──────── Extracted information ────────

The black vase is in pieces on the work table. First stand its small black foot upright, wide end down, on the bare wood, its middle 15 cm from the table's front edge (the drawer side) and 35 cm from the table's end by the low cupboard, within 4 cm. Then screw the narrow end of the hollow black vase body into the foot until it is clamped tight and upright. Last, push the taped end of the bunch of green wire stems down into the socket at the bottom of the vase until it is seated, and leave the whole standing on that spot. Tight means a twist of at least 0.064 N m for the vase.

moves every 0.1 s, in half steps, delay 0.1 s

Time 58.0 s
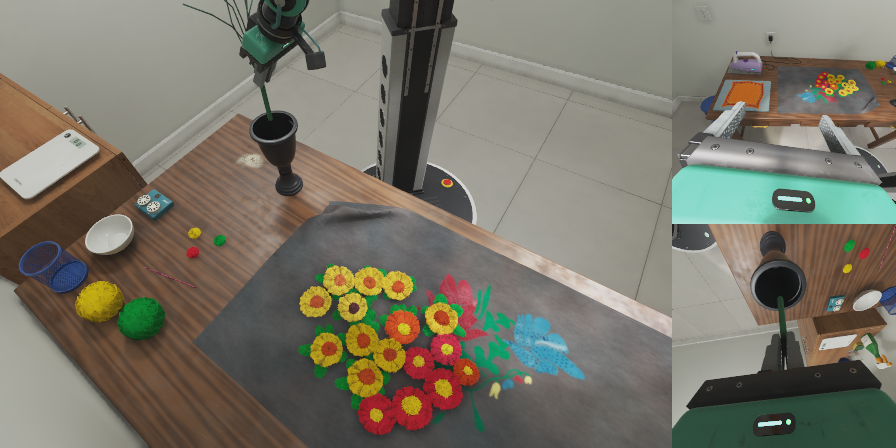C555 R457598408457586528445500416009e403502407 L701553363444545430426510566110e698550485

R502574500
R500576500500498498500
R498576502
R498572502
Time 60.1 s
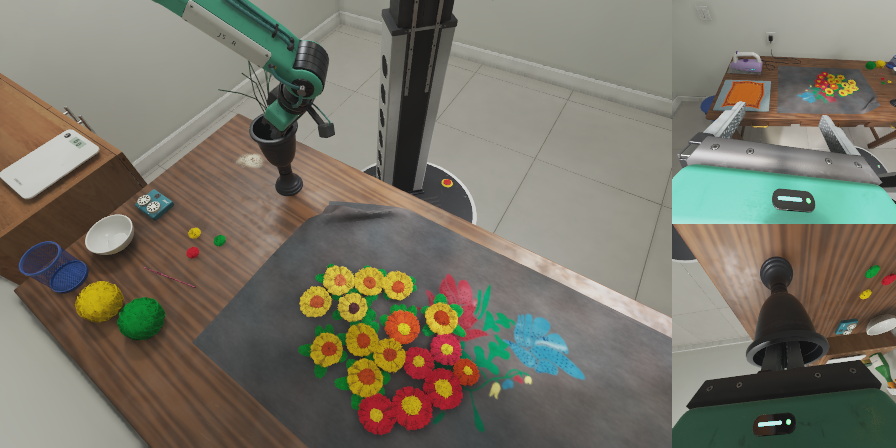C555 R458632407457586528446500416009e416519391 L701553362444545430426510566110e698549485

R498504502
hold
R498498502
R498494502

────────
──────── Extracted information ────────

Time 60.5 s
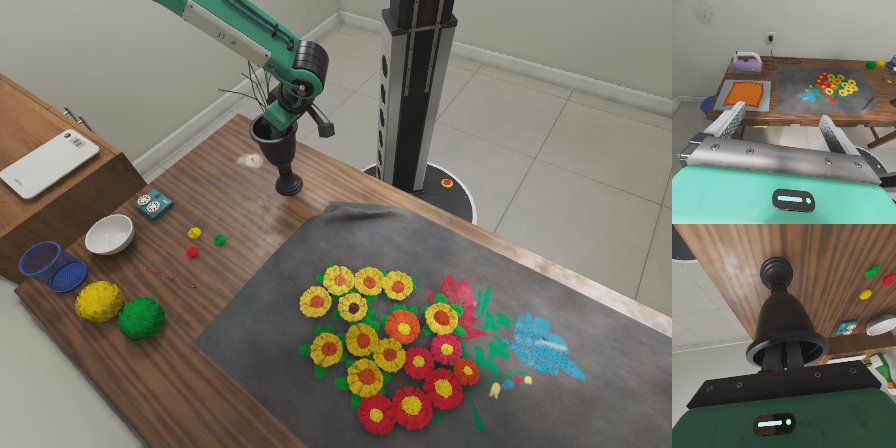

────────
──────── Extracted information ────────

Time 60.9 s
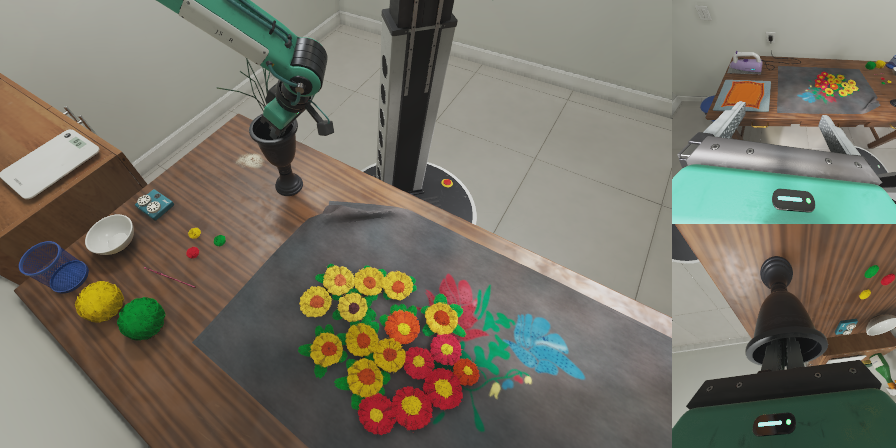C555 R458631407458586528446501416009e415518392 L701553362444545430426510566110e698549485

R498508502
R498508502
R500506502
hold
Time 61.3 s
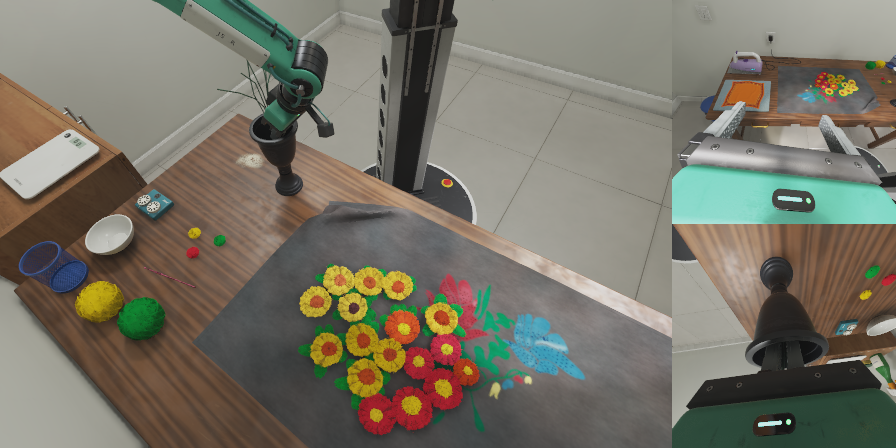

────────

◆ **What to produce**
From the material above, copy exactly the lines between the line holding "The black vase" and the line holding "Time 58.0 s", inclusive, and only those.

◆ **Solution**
The black vase is in pieces on the work table. First stand its small black foot upright, wide end down, on the bare wood, its middle 15 cm from the table's front edge (the drawer side) and 35 cm from the table's end by the low cupboard, within 4 cm. Then screw the narrow end of the hollow black vase body into the foot until it is clamped tight and upright. Last, push the taped end of the bunch of green wire stems down into the socket at the bottom of the vase until it is seated, and leave the whole standing on that spot. Tight means a twist of at least 0.064 N m for the vase.

moves every 0.1 s, in half steps, delay 0.1 s

Time 58.0 s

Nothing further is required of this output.